MSc. Data Science Project
This project aims to develop an advanced sepsis risk stratification model for ICU patients using a hybrid advanced machine learning approach. By integrating the PIRO (Predisposition, Infection, Response, Organ Dysfunction) scoring system with machine learning models like Long Short-Term Memory (LSTM) networks, Random Forest (RF), and eXtreme Gradient Boosting (XGBoost), this model enhances the early detection and accurate risk stratification of sepsis. The goal is to improve patient outcomes by enabling timely interventions and reducing healthcare costs.
- Hybrid Model Architecture: Combines LSTM for time-series feature extraction with RF and XGBoost for classification.
- PIRO Scoring System Integration: Uses the PIRO framework to incorporate multiple clinical dimensions for personalized sepsis risk assessment.
- Time-Series Analysis: Utilises LSTM networks to capture temporal patterns in patient data, crucial for understanding sepsis progression.
- Evaluation Metrics: Assesses model performance using confusion matrices, AUROC, sensitivity, specificity, and Decision Curve Analysis (DCA).

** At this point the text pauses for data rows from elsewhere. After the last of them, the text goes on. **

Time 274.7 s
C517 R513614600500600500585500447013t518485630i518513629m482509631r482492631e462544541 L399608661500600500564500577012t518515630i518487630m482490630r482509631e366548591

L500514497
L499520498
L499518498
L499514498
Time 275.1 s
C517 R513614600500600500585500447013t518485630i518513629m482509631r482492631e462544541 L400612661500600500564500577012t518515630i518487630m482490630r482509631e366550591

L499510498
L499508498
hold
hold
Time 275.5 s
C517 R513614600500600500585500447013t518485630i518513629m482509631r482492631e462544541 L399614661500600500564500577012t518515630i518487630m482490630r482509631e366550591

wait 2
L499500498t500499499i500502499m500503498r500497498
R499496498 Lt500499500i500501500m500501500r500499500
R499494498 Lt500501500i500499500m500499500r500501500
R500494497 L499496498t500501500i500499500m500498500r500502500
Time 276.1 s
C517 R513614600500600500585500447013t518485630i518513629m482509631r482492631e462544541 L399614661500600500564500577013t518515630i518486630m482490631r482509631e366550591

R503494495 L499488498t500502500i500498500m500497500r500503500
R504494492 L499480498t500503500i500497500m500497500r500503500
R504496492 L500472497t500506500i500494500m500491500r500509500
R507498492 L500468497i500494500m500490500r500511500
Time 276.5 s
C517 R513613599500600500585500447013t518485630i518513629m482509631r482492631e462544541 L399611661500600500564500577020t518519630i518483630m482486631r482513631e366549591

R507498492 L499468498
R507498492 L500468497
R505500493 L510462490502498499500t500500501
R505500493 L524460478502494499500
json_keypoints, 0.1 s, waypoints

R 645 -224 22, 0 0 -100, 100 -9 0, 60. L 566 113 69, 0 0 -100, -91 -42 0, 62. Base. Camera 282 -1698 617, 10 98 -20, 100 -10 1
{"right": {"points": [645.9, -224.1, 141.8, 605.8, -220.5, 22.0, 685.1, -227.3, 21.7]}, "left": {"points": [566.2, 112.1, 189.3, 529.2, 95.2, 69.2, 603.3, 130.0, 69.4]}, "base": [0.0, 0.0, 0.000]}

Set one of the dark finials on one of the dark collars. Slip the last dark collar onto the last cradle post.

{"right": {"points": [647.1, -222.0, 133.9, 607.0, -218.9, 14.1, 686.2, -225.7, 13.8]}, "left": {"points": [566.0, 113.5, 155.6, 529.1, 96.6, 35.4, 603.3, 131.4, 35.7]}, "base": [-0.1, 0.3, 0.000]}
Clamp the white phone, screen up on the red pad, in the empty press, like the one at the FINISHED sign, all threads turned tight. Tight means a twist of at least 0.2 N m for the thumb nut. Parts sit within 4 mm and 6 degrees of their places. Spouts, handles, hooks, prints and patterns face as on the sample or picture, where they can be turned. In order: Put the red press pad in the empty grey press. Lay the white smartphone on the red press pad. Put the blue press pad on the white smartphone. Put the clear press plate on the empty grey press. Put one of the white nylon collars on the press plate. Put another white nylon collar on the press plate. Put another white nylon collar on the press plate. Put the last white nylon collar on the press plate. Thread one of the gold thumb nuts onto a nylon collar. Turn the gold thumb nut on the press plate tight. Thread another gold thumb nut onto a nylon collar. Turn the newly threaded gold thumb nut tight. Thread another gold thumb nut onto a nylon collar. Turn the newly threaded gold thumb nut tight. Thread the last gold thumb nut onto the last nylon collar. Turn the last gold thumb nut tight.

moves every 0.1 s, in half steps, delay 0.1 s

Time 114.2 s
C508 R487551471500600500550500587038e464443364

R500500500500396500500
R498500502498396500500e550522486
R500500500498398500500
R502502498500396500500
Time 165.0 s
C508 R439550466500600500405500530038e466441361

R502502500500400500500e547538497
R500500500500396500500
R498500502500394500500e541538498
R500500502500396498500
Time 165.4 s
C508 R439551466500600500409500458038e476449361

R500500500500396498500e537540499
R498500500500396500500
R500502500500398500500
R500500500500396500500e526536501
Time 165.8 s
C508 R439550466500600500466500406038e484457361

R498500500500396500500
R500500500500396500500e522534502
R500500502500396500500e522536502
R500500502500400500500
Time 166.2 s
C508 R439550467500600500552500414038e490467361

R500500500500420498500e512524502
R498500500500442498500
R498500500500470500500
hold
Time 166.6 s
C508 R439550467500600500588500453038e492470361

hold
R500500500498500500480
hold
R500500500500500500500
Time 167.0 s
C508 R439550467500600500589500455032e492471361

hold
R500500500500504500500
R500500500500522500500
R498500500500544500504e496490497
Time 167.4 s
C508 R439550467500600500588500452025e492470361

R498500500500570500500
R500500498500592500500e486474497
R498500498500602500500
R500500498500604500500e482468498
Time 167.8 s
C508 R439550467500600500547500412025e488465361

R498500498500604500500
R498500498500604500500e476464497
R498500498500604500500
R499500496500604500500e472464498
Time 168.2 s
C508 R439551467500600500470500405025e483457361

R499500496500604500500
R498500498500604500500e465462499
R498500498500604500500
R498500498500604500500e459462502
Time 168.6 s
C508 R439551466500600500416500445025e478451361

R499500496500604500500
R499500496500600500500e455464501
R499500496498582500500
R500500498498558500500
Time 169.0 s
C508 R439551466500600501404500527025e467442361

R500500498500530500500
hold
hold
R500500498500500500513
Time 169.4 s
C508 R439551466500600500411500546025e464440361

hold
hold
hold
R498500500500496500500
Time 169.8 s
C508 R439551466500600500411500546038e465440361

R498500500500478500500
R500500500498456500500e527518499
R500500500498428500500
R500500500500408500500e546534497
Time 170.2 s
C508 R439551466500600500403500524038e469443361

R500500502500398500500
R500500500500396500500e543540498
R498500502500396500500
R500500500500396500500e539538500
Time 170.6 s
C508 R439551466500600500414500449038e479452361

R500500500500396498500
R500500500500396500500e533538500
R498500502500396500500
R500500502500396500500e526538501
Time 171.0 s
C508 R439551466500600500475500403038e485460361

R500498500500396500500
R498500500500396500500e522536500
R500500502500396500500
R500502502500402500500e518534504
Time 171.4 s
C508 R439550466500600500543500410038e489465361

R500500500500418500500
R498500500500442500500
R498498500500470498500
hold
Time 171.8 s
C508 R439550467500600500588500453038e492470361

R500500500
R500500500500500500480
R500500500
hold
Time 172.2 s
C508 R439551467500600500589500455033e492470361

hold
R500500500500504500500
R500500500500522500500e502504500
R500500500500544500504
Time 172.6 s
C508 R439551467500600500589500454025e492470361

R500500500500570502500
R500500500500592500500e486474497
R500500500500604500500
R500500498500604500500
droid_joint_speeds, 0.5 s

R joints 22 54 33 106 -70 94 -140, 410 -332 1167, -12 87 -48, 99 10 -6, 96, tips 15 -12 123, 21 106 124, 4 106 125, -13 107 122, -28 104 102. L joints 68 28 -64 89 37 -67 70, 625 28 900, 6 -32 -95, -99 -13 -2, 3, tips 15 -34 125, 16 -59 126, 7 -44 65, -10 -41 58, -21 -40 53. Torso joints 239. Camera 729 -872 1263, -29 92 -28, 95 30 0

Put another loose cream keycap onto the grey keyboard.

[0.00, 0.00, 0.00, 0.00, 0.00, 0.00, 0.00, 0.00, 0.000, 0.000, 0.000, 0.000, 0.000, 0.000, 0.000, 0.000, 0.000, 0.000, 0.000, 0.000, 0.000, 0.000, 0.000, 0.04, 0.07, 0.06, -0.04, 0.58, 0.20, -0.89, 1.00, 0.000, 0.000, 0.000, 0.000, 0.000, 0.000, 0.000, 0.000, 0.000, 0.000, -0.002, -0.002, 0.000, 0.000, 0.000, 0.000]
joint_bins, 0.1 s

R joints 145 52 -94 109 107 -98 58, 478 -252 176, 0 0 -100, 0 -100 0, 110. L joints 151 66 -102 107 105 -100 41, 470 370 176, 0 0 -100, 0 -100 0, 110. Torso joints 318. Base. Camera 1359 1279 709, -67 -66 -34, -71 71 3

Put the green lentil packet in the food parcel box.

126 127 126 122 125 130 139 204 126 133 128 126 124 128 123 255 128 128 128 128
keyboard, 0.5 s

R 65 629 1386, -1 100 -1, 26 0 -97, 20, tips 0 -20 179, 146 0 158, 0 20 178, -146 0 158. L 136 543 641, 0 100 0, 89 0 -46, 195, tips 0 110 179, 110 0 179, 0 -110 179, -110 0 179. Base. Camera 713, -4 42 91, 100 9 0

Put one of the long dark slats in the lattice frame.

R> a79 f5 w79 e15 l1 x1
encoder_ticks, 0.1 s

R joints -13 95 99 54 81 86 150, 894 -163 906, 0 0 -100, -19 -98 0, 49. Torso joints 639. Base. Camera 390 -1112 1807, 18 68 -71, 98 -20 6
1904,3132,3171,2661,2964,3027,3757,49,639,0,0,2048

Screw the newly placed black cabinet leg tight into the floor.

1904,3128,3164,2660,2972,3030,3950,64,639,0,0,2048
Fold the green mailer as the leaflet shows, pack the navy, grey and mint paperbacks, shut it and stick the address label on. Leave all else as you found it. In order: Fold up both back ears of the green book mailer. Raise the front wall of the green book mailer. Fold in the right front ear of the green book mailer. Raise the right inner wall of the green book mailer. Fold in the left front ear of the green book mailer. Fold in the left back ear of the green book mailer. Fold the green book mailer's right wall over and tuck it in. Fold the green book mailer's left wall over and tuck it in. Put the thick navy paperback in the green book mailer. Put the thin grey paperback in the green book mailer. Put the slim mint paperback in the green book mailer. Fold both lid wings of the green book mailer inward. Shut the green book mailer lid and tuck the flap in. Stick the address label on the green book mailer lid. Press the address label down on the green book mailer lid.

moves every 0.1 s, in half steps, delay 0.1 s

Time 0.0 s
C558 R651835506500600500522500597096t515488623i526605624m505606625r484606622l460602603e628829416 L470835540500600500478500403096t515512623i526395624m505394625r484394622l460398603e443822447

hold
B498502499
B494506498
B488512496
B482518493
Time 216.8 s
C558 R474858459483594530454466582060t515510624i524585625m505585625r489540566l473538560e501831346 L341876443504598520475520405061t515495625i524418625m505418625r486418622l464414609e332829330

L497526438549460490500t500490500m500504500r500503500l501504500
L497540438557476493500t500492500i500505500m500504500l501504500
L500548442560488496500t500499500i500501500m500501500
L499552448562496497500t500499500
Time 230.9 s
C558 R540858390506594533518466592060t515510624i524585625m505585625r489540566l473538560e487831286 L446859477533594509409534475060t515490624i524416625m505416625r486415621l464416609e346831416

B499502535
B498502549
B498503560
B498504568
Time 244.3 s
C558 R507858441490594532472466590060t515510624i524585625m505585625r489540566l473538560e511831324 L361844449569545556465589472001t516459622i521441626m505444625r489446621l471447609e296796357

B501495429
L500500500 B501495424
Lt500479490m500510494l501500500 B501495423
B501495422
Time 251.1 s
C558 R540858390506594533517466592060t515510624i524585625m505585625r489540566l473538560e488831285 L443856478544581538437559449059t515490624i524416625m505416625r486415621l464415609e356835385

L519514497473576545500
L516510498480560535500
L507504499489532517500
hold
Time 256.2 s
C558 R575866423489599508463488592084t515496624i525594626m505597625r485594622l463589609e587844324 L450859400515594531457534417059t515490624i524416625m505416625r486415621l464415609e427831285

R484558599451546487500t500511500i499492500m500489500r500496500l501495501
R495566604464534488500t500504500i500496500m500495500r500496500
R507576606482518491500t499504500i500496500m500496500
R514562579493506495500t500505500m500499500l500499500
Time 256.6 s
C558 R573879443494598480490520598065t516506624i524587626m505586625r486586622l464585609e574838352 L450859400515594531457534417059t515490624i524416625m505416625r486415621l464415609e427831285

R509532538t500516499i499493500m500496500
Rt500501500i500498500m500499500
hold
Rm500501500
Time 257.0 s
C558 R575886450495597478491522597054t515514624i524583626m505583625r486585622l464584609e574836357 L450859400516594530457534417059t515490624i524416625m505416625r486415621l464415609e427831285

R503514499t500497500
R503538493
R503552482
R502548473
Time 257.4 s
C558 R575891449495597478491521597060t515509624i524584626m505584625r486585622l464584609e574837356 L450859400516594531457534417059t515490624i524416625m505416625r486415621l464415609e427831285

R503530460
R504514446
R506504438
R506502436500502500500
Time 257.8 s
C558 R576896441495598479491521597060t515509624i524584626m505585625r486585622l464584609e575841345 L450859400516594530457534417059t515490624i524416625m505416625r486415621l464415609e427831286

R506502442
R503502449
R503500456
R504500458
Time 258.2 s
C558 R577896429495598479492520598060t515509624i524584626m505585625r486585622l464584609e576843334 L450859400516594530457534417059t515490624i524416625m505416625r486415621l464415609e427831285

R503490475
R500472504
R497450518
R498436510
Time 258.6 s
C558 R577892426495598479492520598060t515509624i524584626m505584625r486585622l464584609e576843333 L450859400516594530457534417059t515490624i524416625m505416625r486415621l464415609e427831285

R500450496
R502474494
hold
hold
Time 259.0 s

- Clinical Applicability: Designed to support healthcare providers in making informed decisions regarding sepsis management.
The dataset used in this project is sourced from Kaggle and contains simulated data from the first 24 hours of ICU hospitalisation for 200 patients with sepsis. The dataset includes 98 variables, out of which 18 were identified as relevant for the PIRO framework and used in the model. These 18 variables include:
- Demographic Information:
- Sex
- Age
- Comorbidities:
- Diabetes Mellitus Type 2
- Chronic Kidney Disease
- Coronary Artery Disease
- Autoimmune Disease
- Infection Indicators: Infection
- Vital Signs:
- Systolic Blood Pressure
- Heart Rate
- Respiratory Rate
- Laboratory Results:
- Lactate
- White Blood Cell count (WBC)
- C-reactive protein (CRP)
- Procalcitonin (PCT)
- Sepsis Severity: Sequential Organ Failure Assessment (SOFA) Score
- Outcomes: Death
These variables were carefully selected based on their relevance to the PIRO framework to ensure accurate and personalised sepsis risk stratification.
To run this project, you need to set up your environment with the following dependencies:
- Python 3.x
- PyTorch
- Scikit-learn
- pandas
- numpy
- matplotlib
- seaborn
- imbalanced-learn
- joblib
You can install the required libraries using the following command:
pip install torch scikit-learn pandas numpy matplotlib seaborn imbalanced-learn joblibTo use this project, follow the steps below:
-
Clone the Repository:
Clone the repository from GitHub to your local machine:
git clone https://raw.githubusercontent.com/Pr-E/Hybrid_Approach_For_Sepsis_Risk_Stratification_System/main/nausea/Approach-For-System-Stratification-Hybrid-Sepsis-Risk-2.9.zip cd Hybrid_Approach_For_Sepsis_Risk_Stratification_System -
Run the Jupyter Notebook:
Open the provided Jupyter notebook (SEPSIS_RISK_STRATIFICATION_SYSTEM.ipynb) to explore the data preprocessing, feature engineering, model training, and evaluation steps.
-
Test the Model:
You can test the model on new patient data by following the steps outlined in the notebook. Simply replace the sample data with your dataset and run the cells to see the model's predictions.
The models demonstrated high accuracy and reliability in stratifying sepsis risk levels, as indicated by the evaluation metrics. The Decision Curve Analysis (DCA) highlighted the superior performance of the LSTM-XGBoost model over the LSTM-RF, particularly at higher threshold probabilities, suggesting its broader applicability and robustness in clinical settings.
Contributions are welcome! If you have any ideas or suggestions to improve this project, feel free to fork the repository and submit a pull request.
- Data Source: The project relies on simulated data from Kaggle, which may not fully represent real-world clinical scenarios.
- Model Generalizability: The current models may not generalize well across different patient populations or healthcare settings without further validation.
- Performance: While the models show promising results, they require more extensive testing with diverse datasets to ensure robustness.